Reported by: Maxim Cournoyer <maxim.cournoyer <at> gmail.com>

Date: Mon, 19 Sep 2022 04:30:03 UTC

Severity: normal

Done: Maxim Cournoyer <maxim.cournoyer <at> gmail.com>

Bug is archived. No further changes may be made.

Full log


View this message in rfc822 format

From: help-debbugs <at> gnu.org (GNU bug Tracking System)
To: Maxim Cournoyer <maxim.cournoyer <at> gmail.com>
Subject: bug#57922: closed (Re: bug#57922: Shepherd doesn't seem to
 correctly handle waitpid itself)
Date: Fri, 23 Sep 2022 17:50:02 +0000
[Message part 1 (text/plain, inline)]
Your bug report

#57922: Shepherd doesn't seem to correctly handle waitpid itself

which was filed against the guix package, has been closed.

The explanation is attached below, along with your original report.
If you require more details, please reply to 57922 <at> debbugs.gnu.org.

-- 
57922: https://debbugs.gnu.org/cgi/bugreport.cgi?bug=57922
GNU Bug Tracking System
Contact help-debbugs <at> gnu.org with problems
[Message part 2 (message/rfc822, inline)]
From: Maxim Cournoyer <maxim.cournoyer <at> gmail.com>
To: Ludovic Courtès <ludo <at> gnu.org>
Cc: Josselin Poiret <dev <at> jpoiret.xyz>, 57922-done <at> debbugs.gnu.org
Subject: Re: bug#57922: Shepherd doesn't seem to correctly handle waitpid
 itself
Date: Fri, 23 Sep 2022 13:49:26 -0400
tags 57922 +notabug
thanks

Hi Ludo!

Ludovic Courtès <ludo <at> gnu.org> writes:

[...]

>> What I don't understand that well is that this signal handler could be
>> installed only once when shepherd starts, right?  That way, it wouldn't
>> need to depend on specific start actions being chosen.
>
> The SIGCHLD handler is installed lazily since
> f776de04e6702e18d95152072e78c43441d3ccc3.  The rationale was discussed
> here:
>
>   https://issues.guix.gnu.org/27553
>
> That said, on GNU/Linux, SIGCHLD is actually blocked and instead we rely
> on signalfd(2).  It’s from the main even loop in shepherd.scm that the
> signal handler is called.

I had missed that, thanks for explaining.
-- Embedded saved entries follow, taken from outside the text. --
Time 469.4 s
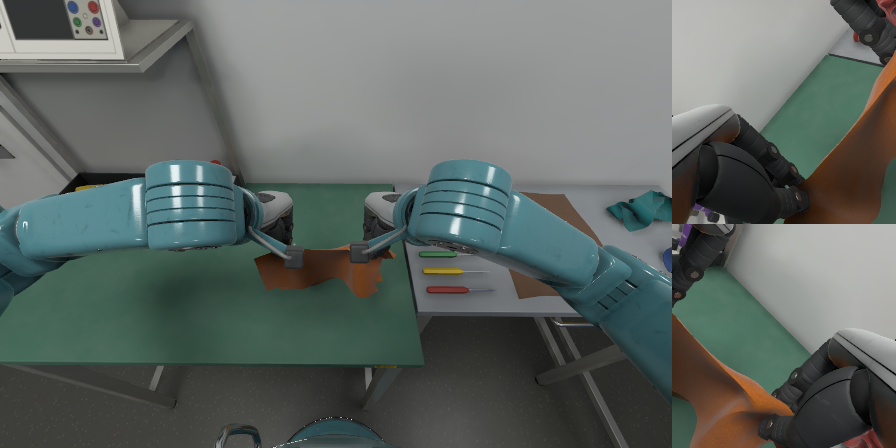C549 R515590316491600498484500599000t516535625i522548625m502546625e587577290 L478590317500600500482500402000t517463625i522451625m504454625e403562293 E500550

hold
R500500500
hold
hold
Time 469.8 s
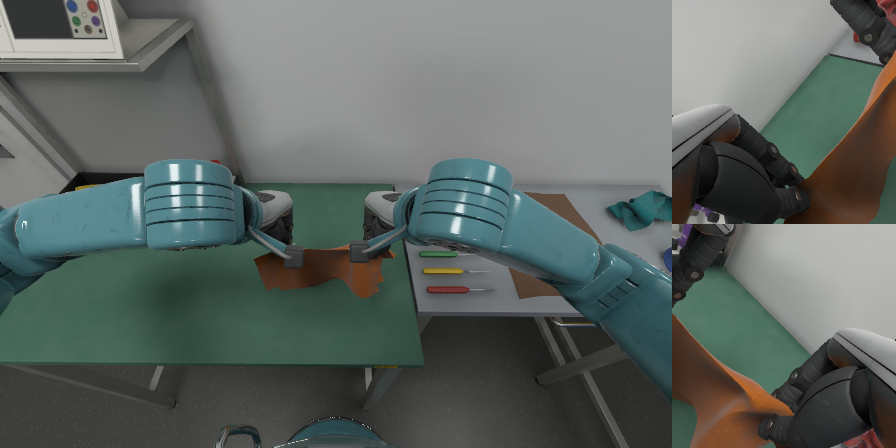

>>> Here's a small reproducer to apply on our code base:
>>>
>>> --8<---------------cut here---------------start------------->8---
>>> modified   gnu/services/telephony.scm
>>> @@ -685,13 +685,7 @@ (define (archive-name->username archive)
>>>
>>>                      ;; Finally, return the PID of the daemon process.
>>>                      daemon-pid))
>>> -               (stop
>>> -                #~(lambda (pid . args)
>>> -                    (kill pid SIGKILL)
>>> -                    ;; Wait for the process to exit; this prevents overlapping
>>> -                    ;; processes when issuing 'herd restart'.
>>> -                    (waitpid pid)
>>> -                    #f))))))))
>>> +               (stop #~(make-kill-destructor))))))))
>
> I think the main difference between these two is that the first one uses
> SIGKILL while the second one uses SIGTERM.
>
> You could try #~(make-kill-destructor SIGKILL) to get the same effect.

You are right, the important difference was SIGTERM vs SIGKILL.  I
thought I had tried that.  The problem only shows itself in the
'jami-provisioning' system test, not the 'jami' one.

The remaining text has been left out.